「SYAAAA!」
時間は流れ、冬、中学3年生は高校受験という正念場。かく言う俺はと言うと
「こんの、クソ大事な時期に暴れてんじゃねえ!」
コブラインベスを相手に受験のストレスをぶつけていた。そもそも、コブラの特性を有するコブラインベスが冬場に出現している。こいつ、頭おかしいだろ。動きが明らかに鈍い。こんなに無傷なのは初めてなくらい。というか、目に見える程弱っているのですぐさま、ライダーキックを発動して倒しました。
「たくっ。志望校の受験まで時間が無いっつーの。」
俺はハイビスカストライカーを起動して、織斑家へ帰った。帰ってすぐに部屋にこもって勉強していました。俺の志望校は私立藍越学園。一夏が志望して、当日試験会場を迷ってISを動かす羽目になったあの受験高である。まあ、今回は一夏を見張って一緒に行動すれば大丈夫だろう。前世は忌まわしくも、一夏がISを動かし、それの余波でせっかく合格したのに俺もIS学園に入学することになった。ちなみに、束姉ちゃんに男がISを動かす可能性を聞いた。

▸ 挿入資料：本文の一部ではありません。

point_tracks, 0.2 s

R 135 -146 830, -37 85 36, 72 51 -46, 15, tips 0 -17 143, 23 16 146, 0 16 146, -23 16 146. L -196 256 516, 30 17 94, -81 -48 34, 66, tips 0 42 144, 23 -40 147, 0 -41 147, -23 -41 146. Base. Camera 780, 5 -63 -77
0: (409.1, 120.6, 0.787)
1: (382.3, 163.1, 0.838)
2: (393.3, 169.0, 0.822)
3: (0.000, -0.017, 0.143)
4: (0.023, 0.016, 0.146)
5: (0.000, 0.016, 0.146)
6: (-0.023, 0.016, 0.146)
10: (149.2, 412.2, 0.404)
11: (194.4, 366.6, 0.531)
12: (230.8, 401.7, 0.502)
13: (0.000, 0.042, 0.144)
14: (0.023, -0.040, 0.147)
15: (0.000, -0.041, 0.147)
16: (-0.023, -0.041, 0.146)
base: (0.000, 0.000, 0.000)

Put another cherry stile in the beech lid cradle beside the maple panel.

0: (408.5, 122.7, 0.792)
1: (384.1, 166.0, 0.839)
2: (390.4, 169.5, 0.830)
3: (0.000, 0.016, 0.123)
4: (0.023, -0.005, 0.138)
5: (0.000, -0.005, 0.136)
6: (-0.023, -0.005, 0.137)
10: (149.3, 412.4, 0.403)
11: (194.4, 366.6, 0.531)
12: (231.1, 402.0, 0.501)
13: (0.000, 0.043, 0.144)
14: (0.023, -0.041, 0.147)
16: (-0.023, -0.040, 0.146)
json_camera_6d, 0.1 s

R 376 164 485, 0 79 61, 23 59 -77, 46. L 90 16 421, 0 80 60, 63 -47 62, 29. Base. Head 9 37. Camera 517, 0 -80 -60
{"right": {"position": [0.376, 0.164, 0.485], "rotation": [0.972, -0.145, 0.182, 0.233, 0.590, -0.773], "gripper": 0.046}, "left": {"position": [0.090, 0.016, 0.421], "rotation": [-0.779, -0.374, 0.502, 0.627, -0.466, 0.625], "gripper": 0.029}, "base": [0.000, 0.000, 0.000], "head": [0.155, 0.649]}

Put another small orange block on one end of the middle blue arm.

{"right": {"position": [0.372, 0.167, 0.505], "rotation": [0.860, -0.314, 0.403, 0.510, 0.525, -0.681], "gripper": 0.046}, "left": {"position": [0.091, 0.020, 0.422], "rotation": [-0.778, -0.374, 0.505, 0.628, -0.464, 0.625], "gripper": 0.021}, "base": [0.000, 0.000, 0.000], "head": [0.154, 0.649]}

「う~ん、束さんにもなんとも言えないからねぇ。純粋に計算すると0より高い確率だけど1より低い確率だね。」
少なからず、奇跡的な確率らしい。今世では動かしませんようにと祈るほかない。
「大ちゃん、大丈夫?かなり、根を詰めているけど、、、。」
「大丈夫。あとは免疫力と運だけだから。」
俺の様子に皆、心配している。大丈夫だよ、俺は。一夏が奇跡的な確率を引き当てISを動かしたりしなきゃな。あとは受験当日まで風邪をひかずに行くことだ。万夏はというとIS学園を志望していた。適正が千冬姉ちゃんと同じS。政府筋だのなんだのは結構しつこかったらしいが自分の意思で千冬姉ちゃんと束姉ちゃんが切り開いた世界に関わりたいと言っていた。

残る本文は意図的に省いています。